1. wenn ein von ihr selbst erlassener Bescheid zu vollstrecken ist, von Amts wegen,

2. wenn ein sonstiger Vollstreckungstitel zu vollstrecken ist, auf Ersuchen der Stelle, von der er ausgegangen ist, einzuleiten.

(2) Die Vollstreckung von Verpflichtungen, auf deren Erfüllung ein Anspruch besteht, ist auf Antrag des Berechtigten (betreibender Gläubiger) einzuleiten.

Die Parteistellung im Titelverfahren bewirkt nicht eo ipso die Parteistellung im Vollstreckungsverfahren. Die Regelung des § 1a Abs. 2 VVG wäre ansonsten nicht notwendig (VwGH Ra 2017/05/0300).

2.2.

Die belangte Behörde hat das Vollstreckungsverfahren von Amts wegen nach § 1a Abs. 1 Z 1 VVG eingeleitet und betrieben. Dazu wurde u.a. mit Schreiben vom 14.07.2022, GZ. ***, die Ersatzvornahme angedroht, drei vom Bundesdenkmalamt bekanntgegebene Firmen um die Übermittlung von Kostenvoranschlägen ersucht, in weiterer Folge bei vier weiteren Firmen angefragt worden, und am 06.03.2024 ein Besprechungstermin im Gemeindeamt durchgeführt.

2.3.

Als Partei des Vollstreckungserfahrens kommt neben dem Verpflichteten nur allenfalls der betreibende Gläubiger im Sinne des § 1a Abs. 2 VVG in Betracht.

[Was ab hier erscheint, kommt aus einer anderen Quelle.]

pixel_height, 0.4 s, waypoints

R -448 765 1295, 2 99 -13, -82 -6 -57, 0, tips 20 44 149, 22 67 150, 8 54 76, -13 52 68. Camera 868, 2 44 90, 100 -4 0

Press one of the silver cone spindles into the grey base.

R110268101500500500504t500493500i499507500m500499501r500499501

Ein Antrag des Bundesdenkmalamtes als „betreibender Gläubiger“ im Sinne des § 1a Abs. 2 VVG wurde bislang nicht gestellt. Da so ein Antrag nicht vorliegt, ist im gegenständlichen Verfahren nicht zu prüfen, ob ein solcher überhaupt zulässig ist.

Für das Beschwerdeverfahren bedeutet der Umstand, dass vom Bundesdenkmalamt bislang kein Antrag als betreibender Gläubiger nach § 1a Abs. 2 VVG gestellt wurde, dass auch keine diesbezügliche Entscheidungsfrist in Gang gesetzt wurde, die abgelaufen sein könnte. Die Säumnisbeschwerde ist daher verfrüht. Erweist sich eine Säumnisbeschwerde mangels Ablaufs der sechsmonatigen Frist des § 8 VwGVG (bzw. einer in einem Materiengesetz davon abweichend vorgesehenen Frist) als verfrüht, ist sie mangels Berechtigung zu ihrer Erhebung zurückzuweisen (VwGH Ra 2023/19/0182).

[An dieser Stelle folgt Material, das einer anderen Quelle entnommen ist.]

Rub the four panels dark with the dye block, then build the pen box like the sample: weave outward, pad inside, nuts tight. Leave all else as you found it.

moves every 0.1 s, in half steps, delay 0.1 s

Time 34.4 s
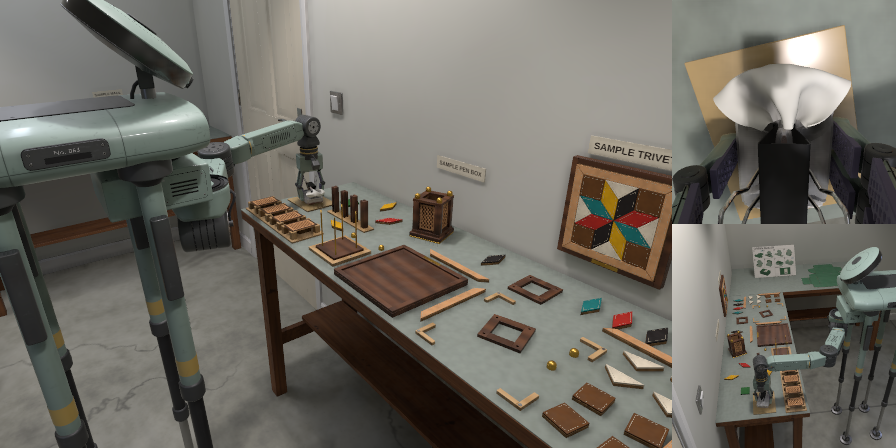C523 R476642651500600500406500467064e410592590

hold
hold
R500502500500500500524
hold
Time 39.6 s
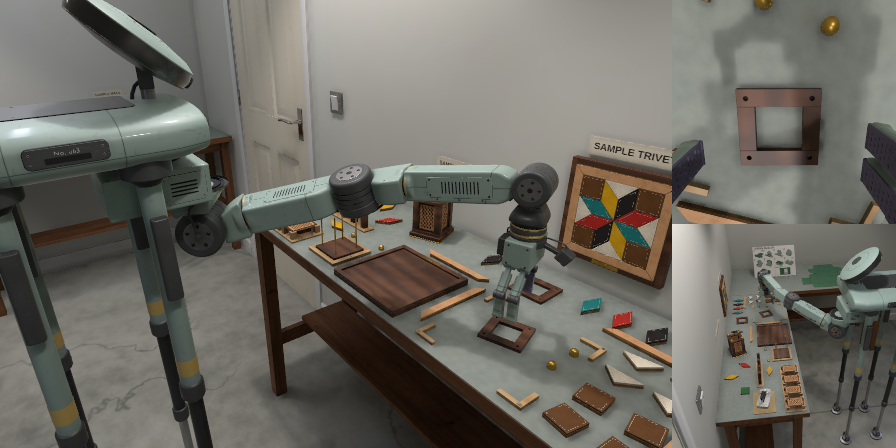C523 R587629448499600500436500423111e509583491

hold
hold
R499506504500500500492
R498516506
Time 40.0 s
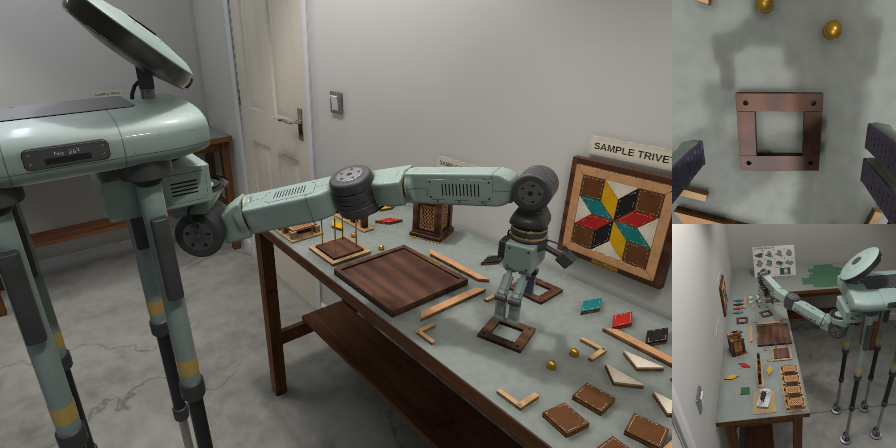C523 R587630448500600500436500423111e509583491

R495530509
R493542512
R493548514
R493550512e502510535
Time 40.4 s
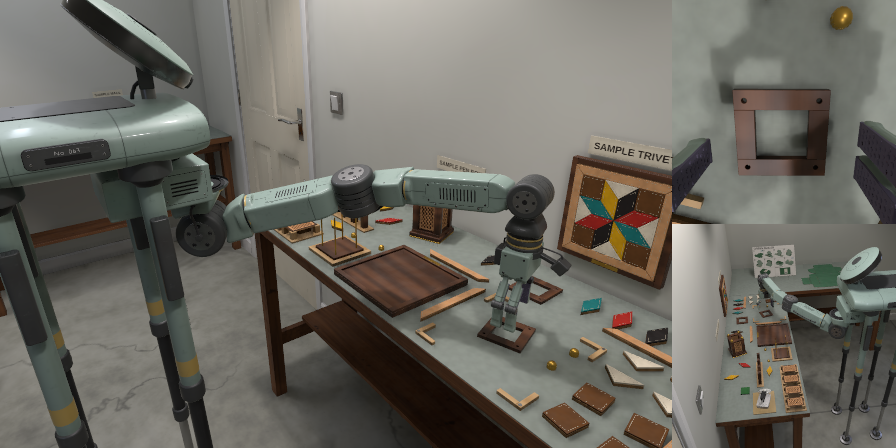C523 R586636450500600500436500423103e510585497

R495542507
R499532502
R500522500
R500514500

2.4. Zur Nichtdurchführung einer öffentlichen mündlichen Verhandlung:

Gemäß § 24 Abs. 2 Z 2 VwGVG kann die Verhandlung entfallen, wenn – wie im gegenständlichen Fall – die Säumnisbeschwerde zurückzuweisen ist. Eine mündliche Verhandlung wurde auch nicht beantragt.

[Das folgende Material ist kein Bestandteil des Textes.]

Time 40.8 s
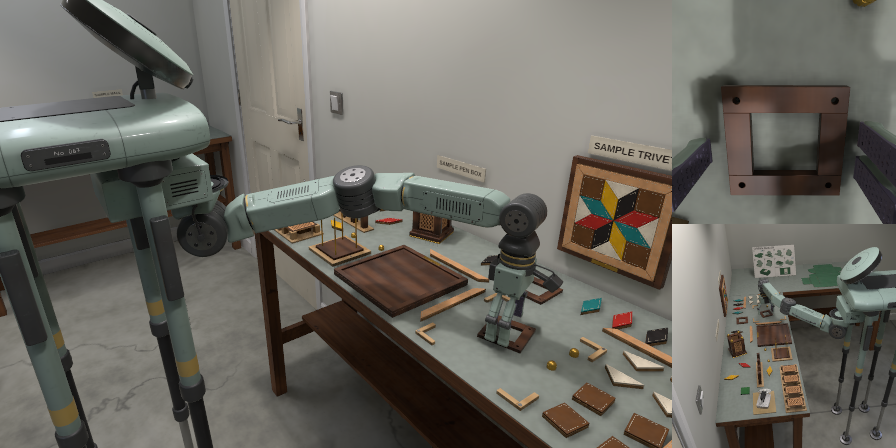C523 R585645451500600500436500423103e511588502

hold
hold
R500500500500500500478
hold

3. Zur Unzulässigkeit der ordentlichen Revision:

Die ordentliche Revision ist nicht zulässig, da im gegenständlichen Verfahren keine Rechtsfrage zu lösen war, der im Sinne des Art. 133 Abs. 4 B-VG grundsätzliche Bedeutung zukommt, insbesondere weil die Entscheidung nicht von der Rechtsprechung des Verwaltungsgerichtshofes abweicht, eine solche Rechtsprechung fehlt oder die zu lösende Rechtsfrage in der bisherigen Rechtsprechung des Verwaltungsgerichtshofes nicht einheitlich beantwortet wird. Dazu wird auf die obigen Ausführungen verwiesen.